Date and venue
- Final: 22 April 2006;
- Venue: Oslo Spektrum Oslo, Norway

Organisation
- Broadcaster: Norsk rikskringkasting (NRK)
- Presenters: Stian Barsnes-Simonsen; Nadia Hasnaoui;

Participants
- Number of entries: 10

Vote
- Voting system: Televoting, the winner is the one with most votes
- Winning song: "Football is great" by Ole Runar Gillebo

= Melodi Grand Prix Junior 2006 =

Norwegian television song competition

The Melodi Grand Prix Junior 2006 is Norway's fifth national Melodi Grand Prix Junior for singers ages 8 to 15 years old.

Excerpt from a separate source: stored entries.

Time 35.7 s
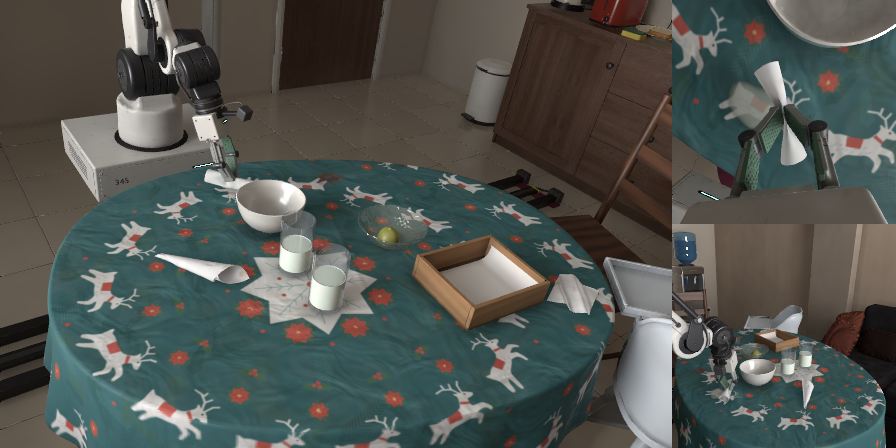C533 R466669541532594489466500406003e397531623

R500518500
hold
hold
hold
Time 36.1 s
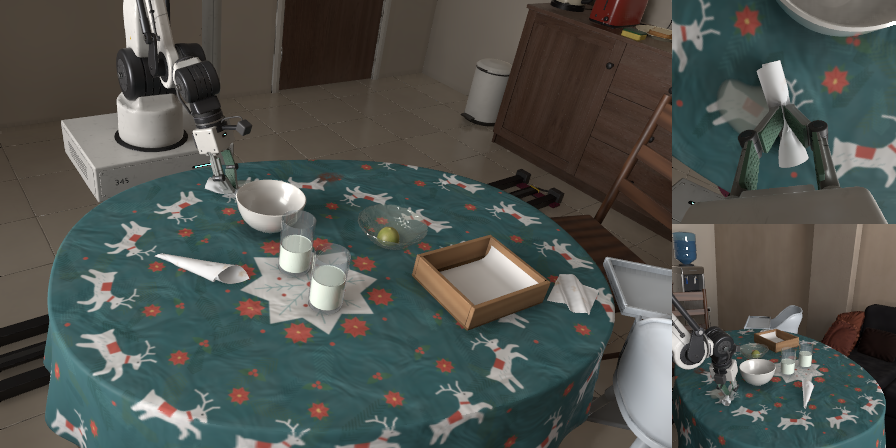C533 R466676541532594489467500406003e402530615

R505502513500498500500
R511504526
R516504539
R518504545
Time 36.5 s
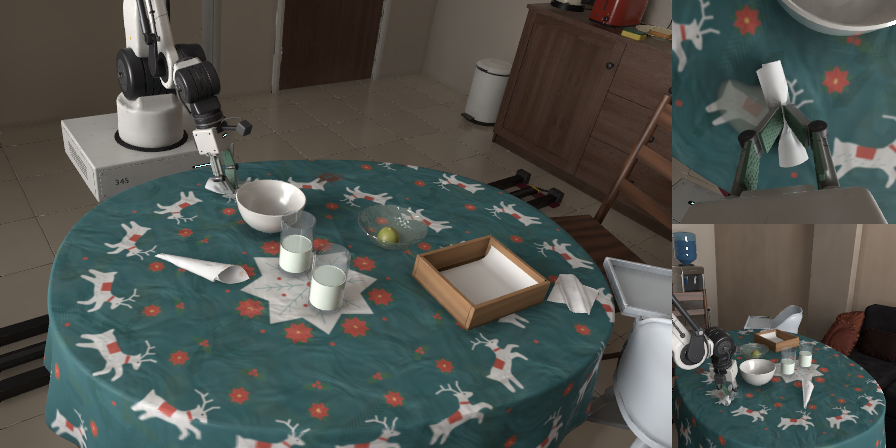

It was held on April 21, 2006, in Oslo Spektrum, Oslo, Norway. It was broadcast live for a total of 1 hour and 15 minutes. The hosts were Stian Barsnes Simonsen and Nadia Hasnaoui. A total of 10 children participated. The contest was won by 10-year-old Ole Runar Gillebo with his song Fotball e supert (Football is super). Ole won the public vote by a landslide and received the trophy from Malin Reitan, who won the 2005 contest.

As the winners of Norway's national competition, Ole, Sondre, and Drops went on to compete in MGP Nordic 2006, with participants from Norway, Sweden, and Denmark.

The album Melodi Grand Prix Junior 2006 containing the songs of the finals reached No. 3 on the VG-lista Norwegian Albums Chart on week 18 of 2006.

==Results==

===First round===

| No. | Artist | Song | Result |
|---|---|---|---|
| 01 | KayCee | "Forelska" | Eliminated |
| 02 | Sigurd Marthinussen | "Mer av oss" | Super finalist |
| 03 | Drops | "Sjokoland" | Super finalist |
| 04 | Annette Haga | "Jeg savner deg" | Eliminated |
| 05 | Marianne Evensen | "Tivoli" | Eliminated |
| 06 | Sondre Pettersen | "Tatt" | Super finalist |
| 07 | Ane Finstad | "Trodde det var deg" | Eliminated |
| 08 | Gitarjentene | "Tenk" | Eliminated |
| 09 | Anna Elise Berg | "Hæmlihet" | Eliminated |
| 10 | Ole Runar Gillebo | "Fotball e supert" | Super finalist |

===Super Final===

| No. | Artist | Song | Position | Votes |
|---|---|---|---|---|
| 01 | Sigurd Marthinussen | "Mer av oss" | 4 | 22,484 |
| 02 | Drops | "Sjokoland" | 3 | 22,836 |
| 03 | Sondre Pettersen | "Tatt" | 2 | 25,642 |
| 04 | Ole Runar Gillebo | "Fotball e supert" | 1 | 51,478 |

==Interval acts==
The halftime acts included Mira Craig performing "Who Make You" and Malin Reitan performing "Sommer og skolefri".